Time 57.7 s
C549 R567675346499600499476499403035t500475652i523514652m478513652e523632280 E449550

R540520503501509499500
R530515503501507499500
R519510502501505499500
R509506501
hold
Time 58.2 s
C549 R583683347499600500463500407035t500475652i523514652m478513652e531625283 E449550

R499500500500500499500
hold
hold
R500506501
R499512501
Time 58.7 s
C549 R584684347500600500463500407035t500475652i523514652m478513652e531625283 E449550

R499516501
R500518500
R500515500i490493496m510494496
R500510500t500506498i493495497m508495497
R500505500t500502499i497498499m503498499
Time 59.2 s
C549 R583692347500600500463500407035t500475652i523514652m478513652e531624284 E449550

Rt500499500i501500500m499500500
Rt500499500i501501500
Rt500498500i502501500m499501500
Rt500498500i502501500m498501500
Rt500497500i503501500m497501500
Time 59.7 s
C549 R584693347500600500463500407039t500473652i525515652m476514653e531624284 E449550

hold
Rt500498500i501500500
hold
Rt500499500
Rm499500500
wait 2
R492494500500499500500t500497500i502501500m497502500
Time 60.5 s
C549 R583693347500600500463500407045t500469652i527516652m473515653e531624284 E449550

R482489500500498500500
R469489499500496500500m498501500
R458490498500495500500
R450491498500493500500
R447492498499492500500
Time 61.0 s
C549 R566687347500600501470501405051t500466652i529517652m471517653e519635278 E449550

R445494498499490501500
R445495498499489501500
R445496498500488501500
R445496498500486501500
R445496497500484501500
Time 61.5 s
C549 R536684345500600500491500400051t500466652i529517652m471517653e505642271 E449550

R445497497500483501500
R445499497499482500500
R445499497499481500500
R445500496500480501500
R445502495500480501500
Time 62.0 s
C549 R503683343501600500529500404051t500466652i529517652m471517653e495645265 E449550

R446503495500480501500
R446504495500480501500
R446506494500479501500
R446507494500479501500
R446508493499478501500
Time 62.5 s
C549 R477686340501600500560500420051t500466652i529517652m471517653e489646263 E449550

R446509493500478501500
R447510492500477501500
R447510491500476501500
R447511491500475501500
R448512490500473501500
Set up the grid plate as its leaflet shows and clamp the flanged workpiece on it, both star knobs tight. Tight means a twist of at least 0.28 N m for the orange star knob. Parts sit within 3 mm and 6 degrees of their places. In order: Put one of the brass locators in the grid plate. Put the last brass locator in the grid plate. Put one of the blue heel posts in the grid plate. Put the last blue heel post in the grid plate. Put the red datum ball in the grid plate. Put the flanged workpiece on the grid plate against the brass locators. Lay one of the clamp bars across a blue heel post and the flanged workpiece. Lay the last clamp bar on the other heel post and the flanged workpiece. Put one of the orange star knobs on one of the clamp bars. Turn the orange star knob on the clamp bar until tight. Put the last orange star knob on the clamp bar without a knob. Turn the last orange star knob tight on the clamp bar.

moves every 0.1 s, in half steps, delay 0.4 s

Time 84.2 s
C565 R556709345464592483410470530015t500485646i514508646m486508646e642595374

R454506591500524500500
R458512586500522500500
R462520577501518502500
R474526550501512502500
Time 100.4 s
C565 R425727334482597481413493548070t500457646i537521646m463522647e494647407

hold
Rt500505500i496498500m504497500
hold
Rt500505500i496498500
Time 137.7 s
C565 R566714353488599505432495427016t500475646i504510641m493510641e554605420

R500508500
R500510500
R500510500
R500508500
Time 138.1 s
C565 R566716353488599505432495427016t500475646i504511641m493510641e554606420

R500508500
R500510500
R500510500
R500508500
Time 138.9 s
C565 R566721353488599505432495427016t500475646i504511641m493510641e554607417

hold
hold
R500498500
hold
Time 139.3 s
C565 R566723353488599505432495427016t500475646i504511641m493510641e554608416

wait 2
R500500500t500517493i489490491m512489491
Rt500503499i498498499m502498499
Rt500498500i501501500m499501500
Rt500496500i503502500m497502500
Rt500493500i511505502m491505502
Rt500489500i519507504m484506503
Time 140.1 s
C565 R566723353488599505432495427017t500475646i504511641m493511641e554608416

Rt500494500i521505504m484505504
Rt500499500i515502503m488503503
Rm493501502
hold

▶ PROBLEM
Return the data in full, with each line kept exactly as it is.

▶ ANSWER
Time 57.7 s
C549 R567675346499600499476499403035t500475652i523514652m478513652e523632280 E449550

R540520503501509499500
R530515503501507499500
R519510502501505499500
R509506501
hold
Time 58.2 s
C549 R583683347499600500463500407035t500475652i523514652m478513652e531625283 E449550

R499500500500500499500
hold
hold
R500506501
R499512501
Time 58.7 s
C549 R584684347500600500463500407035t500475652i523514652m478513652e531625283 E449550

R499516501
R500518500
R500515500i490493496m510494496
R500510500t500506498i493495497m508495497
R500505500t500502499i497498499m503498499
Time 59.2 s
C549 R583692347500600500463500407035t500475652i523514652m478513652e531624284 E449550

Rt500499500i501500500m499500500
Rt500499500i501501500
Rt500498500i502501500m499501500
Rt500498500i502501500m498501500
Rt500497500i503501500m497501500
Time 59.7 s
C549 R584693347500600500463500407039t500473652i525515652m476514653e531624284 E449550

hold
Rt500498500i501500500
hold
Rt500499500
Rm499500500
wait 2
R492494500500499500500t500497500i502501500m497502500
Time 60.5 s
C549 R583693347500600500463500407045t500469652i527516652m473515653e531624284 E449550

R482489500500498500500
R469489499500496500500m498501500
R458490498500495500500
R450491498500493500500
R447492498499492500500
Time 61.0 s
C549 R566687347500600501470501405051t500466652i529517652m471517653e519635278 E449550

R445494498499490501500
R445495498499489501500
R445496498500488501500
R445496498500486501500
R445496497500484501500
Time 61.5 s
C549 R536684345500600500491500400051t500466652i529517652m471517653e505642271 E449550

R445497497500483501500
R445499497499482500500
R445499497499481500500
R445500496500480501500
R445502495500480501500
Time 62.0 s
C549 R503683343501600500529500404051t500466652i529517652m471517653e495645265 E449550

R446503495500480501500
R446504495500480501500
R446506494500479501500
R446507494500479501500
R446508493499478501500
Time 62.5 s
C549 R477686340501600500560500420051t500466652i529517652m471517653e489646263 E449550

R446509493500478501500
R447510492500477501500
R447510491500476501500
R447511491500475501500
R448512490500473501500
Set up the grid plate as its leaflet shows and clamp the flanged workpiece on it, both star knobs tight. Tight means a twist of at least 0.28 N m for the orange star knob. Parts sit within 3 mm and 6 degrees of their places. In order: Put one of the brass locators in the grid plate. Put the last brass locator in the grid plate. Put one of the blue heel posts in the grid plate. Put the last blue heel post in the grid plate. Put the red datum ball in the grid plate. Put the flanged workpiece on the grid plate against the brass locators. Lay one of the clamp bars across a blue heel post and the flanged workpiece. Lay the last clamp bar on the other heel post and the flanged workpiece. Put one of the orange star knobs on one of the clamp bars. Turn the orange star knob on the clamp bar until tight. Put the last orange star knob on the clamp bar without a knob. Turn the last orange star knob tight on the clamp bar.

moves every 0.1 s, in half steps, delay 0.4 s

Time 84.2 s
C565 R556709345464592483410470530015t500485646i514508646m486508646e642595374

R454506591500524500500
R458512586500522500500
R462520577501518502500
R474526550501512502500
Time 100.4 s
C565 R425727334482597481413493548070t500457646i537521646m463522647e494647407

hold
Rt500505500i496498500m504497500
hold
Rt500505500i496498500
Time 137.7 s
C565 R566714353488599505432495427016t500475646i504510641m493510641e554605420

R500508500
R500510500
R500510500
R500508500
Time 138.1 s
C565 R566716353488599505432495427016t500475646i504511641m493510641e554606420

R500508500
R500510500
R500510500
R500508500
Time 138.9 s
C565 R566721353488599505432495427016t500475646i504511641m493510641e554607417

hold
hold
R500498500
hold
Time 139.3 s
C565 R566723353488599505432495427016t500475646i504511641m493510641e554608416

wait 2
R500500500t500517493i489490491m512489491
Rt500503499i498498499m502498499
Rt500498500i501501500m499501500
Rt500496500i503502500m497502500
Rt500493500i511505502m491505502
Rt500489500i519507504m484506503
Time 140.1 s
C565 R566723353488599505432495427017t500475646i504511641m493511641e554608416

Rt500494500i521505504m484505504
Rt500499500i515502503m488503503
Rm493501502
hold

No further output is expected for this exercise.